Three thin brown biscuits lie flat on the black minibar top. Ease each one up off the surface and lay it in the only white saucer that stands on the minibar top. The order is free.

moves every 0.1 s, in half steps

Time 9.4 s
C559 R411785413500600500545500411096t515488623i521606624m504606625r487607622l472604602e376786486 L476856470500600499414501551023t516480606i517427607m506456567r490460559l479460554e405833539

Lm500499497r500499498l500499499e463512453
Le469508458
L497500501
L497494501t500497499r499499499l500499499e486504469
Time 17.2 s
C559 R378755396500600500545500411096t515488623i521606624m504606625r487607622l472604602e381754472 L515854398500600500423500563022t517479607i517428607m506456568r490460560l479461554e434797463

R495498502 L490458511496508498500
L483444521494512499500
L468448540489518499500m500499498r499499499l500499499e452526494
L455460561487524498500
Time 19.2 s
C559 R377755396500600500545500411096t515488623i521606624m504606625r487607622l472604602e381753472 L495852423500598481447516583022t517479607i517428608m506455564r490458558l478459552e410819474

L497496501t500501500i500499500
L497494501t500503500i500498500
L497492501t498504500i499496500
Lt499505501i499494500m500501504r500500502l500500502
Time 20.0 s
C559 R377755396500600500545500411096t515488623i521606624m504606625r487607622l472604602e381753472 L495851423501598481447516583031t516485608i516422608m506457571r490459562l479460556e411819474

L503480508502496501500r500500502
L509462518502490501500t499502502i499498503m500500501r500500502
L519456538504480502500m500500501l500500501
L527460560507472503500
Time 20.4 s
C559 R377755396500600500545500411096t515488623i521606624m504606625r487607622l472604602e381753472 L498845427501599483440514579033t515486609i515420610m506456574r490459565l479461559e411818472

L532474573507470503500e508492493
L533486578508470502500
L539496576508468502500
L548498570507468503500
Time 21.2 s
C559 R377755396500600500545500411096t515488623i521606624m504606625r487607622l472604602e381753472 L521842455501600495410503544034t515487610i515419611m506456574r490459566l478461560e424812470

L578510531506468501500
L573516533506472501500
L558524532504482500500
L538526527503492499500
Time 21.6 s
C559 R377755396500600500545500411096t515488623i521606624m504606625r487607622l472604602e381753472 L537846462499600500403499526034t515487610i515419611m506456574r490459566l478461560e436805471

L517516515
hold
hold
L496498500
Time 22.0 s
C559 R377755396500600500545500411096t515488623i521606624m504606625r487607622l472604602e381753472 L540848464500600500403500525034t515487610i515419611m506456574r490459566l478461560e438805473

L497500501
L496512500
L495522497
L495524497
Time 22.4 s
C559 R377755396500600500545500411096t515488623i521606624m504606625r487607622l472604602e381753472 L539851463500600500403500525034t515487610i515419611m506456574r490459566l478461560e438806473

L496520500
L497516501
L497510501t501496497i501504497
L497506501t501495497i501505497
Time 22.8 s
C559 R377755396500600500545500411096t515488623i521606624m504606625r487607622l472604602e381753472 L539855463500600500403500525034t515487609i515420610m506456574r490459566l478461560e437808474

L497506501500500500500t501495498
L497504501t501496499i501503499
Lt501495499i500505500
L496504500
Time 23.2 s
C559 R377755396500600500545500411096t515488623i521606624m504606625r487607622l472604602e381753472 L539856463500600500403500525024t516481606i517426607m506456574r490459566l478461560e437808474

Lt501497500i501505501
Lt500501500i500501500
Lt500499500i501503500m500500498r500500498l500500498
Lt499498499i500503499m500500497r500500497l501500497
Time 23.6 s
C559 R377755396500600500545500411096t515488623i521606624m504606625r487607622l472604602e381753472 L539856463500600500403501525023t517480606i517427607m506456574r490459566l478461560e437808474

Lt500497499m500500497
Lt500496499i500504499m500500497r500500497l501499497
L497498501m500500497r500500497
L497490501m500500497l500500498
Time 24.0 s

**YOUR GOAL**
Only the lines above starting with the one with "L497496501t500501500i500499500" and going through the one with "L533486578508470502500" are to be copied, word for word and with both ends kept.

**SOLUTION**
L497496501t500501500i500499500
L497494501t500503500i500498500
L497492501t498504500i499496500
Lt499505501i499494500m500501504r500500502l500500502
Time 20.0 s
C559 R377755396500600500545500411096t515488623i521606624m504606625r487607622l472604602e381753472 L495851423501598481447516583031t516485608i516422608m506457571r490459562l479460556e411819474

L503480508502496501500r500500502
L509462518502490501500t499502502i499498503m500500501r500500502
L519456538504480502500m500500501l500500501
L527460560507472503500
Time 20.4 s
C559 R377755396500600500545500411096t515488623i521606624m504606625r487607622l472604602e381753472 L498845427501599483440514579033t515486609i515420610m506456574r490459565l479461559e411818472

L532474573507470503500e508492493
L533486578508470502500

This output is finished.